Lettre ouverte adressée au Dr Gaétan Barrette, Ministre de la Santé et des Services sociaux du Gouvernement du Québec

31 mars 2017

Cher Docteur Barrette,

J’étais pleine d’espoir lorsque le Protecteur du citoyen a lancé une enquête à la suite des plaintes de l’étudiante qui a dénonçé les quotas limitatifs de produits d’incontinence dans les établissements de soins de longue durée (CHSLD) du Québec.

J’espérais que l’enquête suscite un changement car je comprends la torture et l’impuissance ressenties quand on sait qu’un aîné de sa famille est victime de maltraitance. Des milliers de Québécois comme moi sont témoins de situations maltraitance subies par leurs proches qui résident dans des CHSLD publics ou privés du Québec.

Ma mère, qui a vécu avec la maladie d’Alzheimer, est entrée dans un CHSLD privé le 16 novembre 2012. Dans ce centre de “soins”, son état s’est détérioré davantage au cours de ses deux premiers mois de résidence que durant les deux années qui ont précédé son entrée. Or, un jour de septembre 2013, j’ai remarqué que sa culotte d’incontinence débordait. Ce n’était pas la première fois, ni la dernière. Découragée par cette situation indigne et dégradante, subie à répétition par ma mère, et ce, malgré mes multiples plaintes, j’ai donc décidé de prendre une photo et de peser sa culotte. Regardez la vidéo :

Je suis certaine que vous êtes au courant, Dr Barrette, que la quantité moyenne d’urine émise par un adulte en bonne santé en une journée varie entre 800 millilitres et deux litres (un adulte boit environ 2 L d’eau/jour). Vu que sa culotte pesait 1 028 gms ce jour-là, on avait laissé ma mère dans son urine durant au moins 11 heures.

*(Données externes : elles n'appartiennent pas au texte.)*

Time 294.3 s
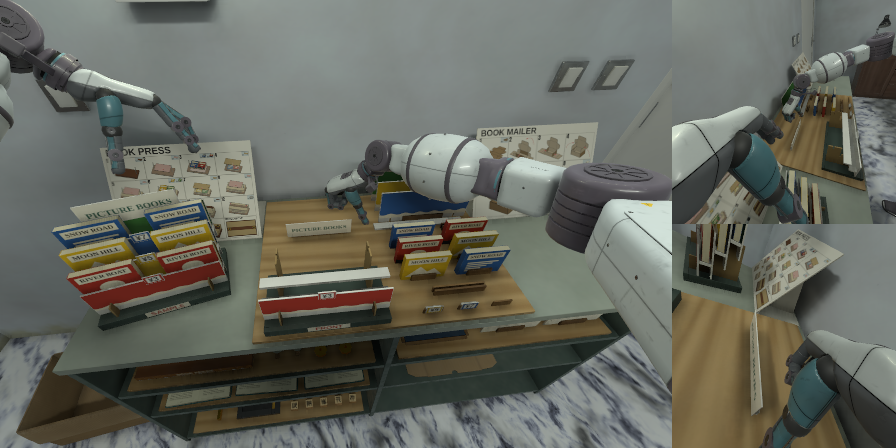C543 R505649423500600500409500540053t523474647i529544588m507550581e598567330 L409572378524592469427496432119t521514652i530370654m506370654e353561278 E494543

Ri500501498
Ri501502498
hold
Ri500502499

En réponse à mes demandes répétées de changer ma mère plus souvent, on m’a pourtant affirmé que cela était fait à toutes les deux heures, ce qui était complètement faux. La culotte d’incontinence de ma mère était toujours mouillée et/ou souillée lorsque je la visitais, peu importe le moment où j’arrivais.

Le manque de soins d’hygiène a causé non seulement de l’inconfort et de l’humiliation à ma mère, mais également des infections de vessie, dont la dernière qu’elle a subie était six semaines avant son décès le 17 août 2016. Pourtant, pendant que je m’occupais d’elle (avant son entrée au CHSLD), elle n’avait jamais souffert d’une infection urinaire.

Quand j’ai su qu’il y avait une enquête du Protecteur du citoyen, j’ai tenu à y participer. J’ai parlé longuement au téléphone avec une représentante du Protecteur. Je lui ai raconté mon histoire, incluant l’incident mentionné ci-haut. Je lui ai expliqué que nous payions pour les culottes d’incontinence de ma mère; il n’y avait aucune raison de les rationner. Je lui ai dit que l’expérience de maman n’avait rien à voir avec les quotas mais était selon moi plutôt une question de manque de personnel et de soins, de formation et de connaissances, et surtout un manque de compassion et compréhension des besoins des personnes âgées souffrant d’Alzheimer.

Le premier paragraphe du Rapport d’intervention concernant les quotas limitatifs de produits d’incontinence du Protecteur du citoyen (publié en mars 2017) dit que « l’enquête visait à s’assurer que les droits des personnes âgées hébergées soient respectés et qu’elles soient traitées avec dignité et respect ».

Où sont passés le “respect” et la “dignité “, Dr Barrette, quand la culotte d’incontinence d’une femme de 86 ans déborde et pèse plus d’un kilo ? Pouvez-vous vous imaginer à quel point cela peut être inconfortable? Et pensez à l’humiliation que cela entraîne…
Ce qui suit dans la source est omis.